This chapter presents an efficient algorithm to classify and retrieve images from large databases in the context of rough set theory. Color and texture are two well-known low-level perceptible features to describe an image contents used in this chapter. The features are extracted, normalized, and then the rough set dependency rules are generated directly from the real value attribute vector. Then the rough set reduction technique is applied to find all reducts of the data which contains the minimal subset of attributes that are associated with a class label for classification. We test three different popular distance measures in this work and find that quadratic distance measures provide the most accurate and perceptually relevant retrievals. The retrieval performance is measured using recall-precision measure, as is standard in all retrieval systems.
The growth of the size of data and number of existing databases far exceeds the ability of humans to analyze this data, which creates both a need and an opportunity to extract knowledge from databases. There is a pressing need for efficient information management and mining of the huge quantities of image data that are routinely being used in databases (Cios, Pedrycz, & Swiniarski, 1998; Laudon, & Laudon, 2006; Starzyk, Dale, & Sturtz, 2000). These data are potentially an extremely valuable source of information, but their value is limited unless they can be effectively explored and retrieved, and it is becoming increasingly clear that in order to be efficient, data mining must be based on Semantics. However, the extraction of Semantically rich meta-data from computationally accessible low-level features poses tremendous scientific challenges (Laudon & Laudon, 2006; Mehta, Agrawal, & Rissanen, 1996; Mitra, Pal, & Mitra, 2002).
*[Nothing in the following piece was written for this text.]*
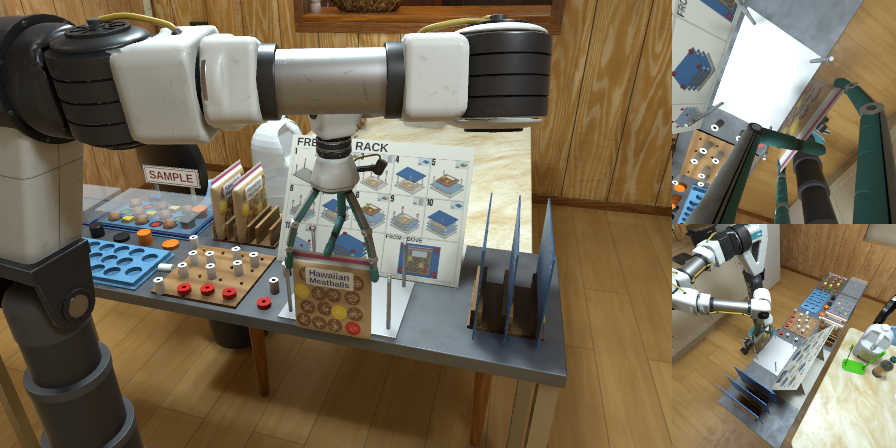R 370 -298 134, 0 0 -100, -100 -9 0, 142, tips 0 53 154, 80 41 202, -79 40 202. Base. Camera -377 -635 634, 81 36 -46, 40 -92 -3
Content-based image classify and retrieval (CBICR) systems are needed to effectively and efficiently use the information that is intrinsically stored in these image databases. This image retrieval system has gained considerable attention, especially during the last decade. Image retrieval based on content is extremely useful in many applications (Smith, 1998; Molinier, Laaksonen, Ahola, & Häme, 2005; Yang & Laaksonen, 2005; Koskela, Laaksonen, & Oja, 2004; Viitaniemi & Laaksonen, 2006; Huang, Tan, & Loew, 2003; Smeulders, Worring, Santini, Gupta., & Jain, 2000; Ma & Manjunath, 1999; Carson, Thomas, Belongie, Hellerstein, & Malik, 1999) such as crime prevention, the military, intellectual property, architectural and engineering design, fashion and interior design, journalism and advertising, medical diagnosis, geographic information and remote sensing systems, cultural heritage, education and training, home entertainment, and Web searching. In a typical CBIR system, quires are normally formulated either by query by example or similarity retrieval, selecting from a color, shape, skelton, and texture features or a combination of two or more features. The system then compares the query with a database representing the stored images. The output from a CBIR system is usually a ranked list of images in order of their similarity to the query.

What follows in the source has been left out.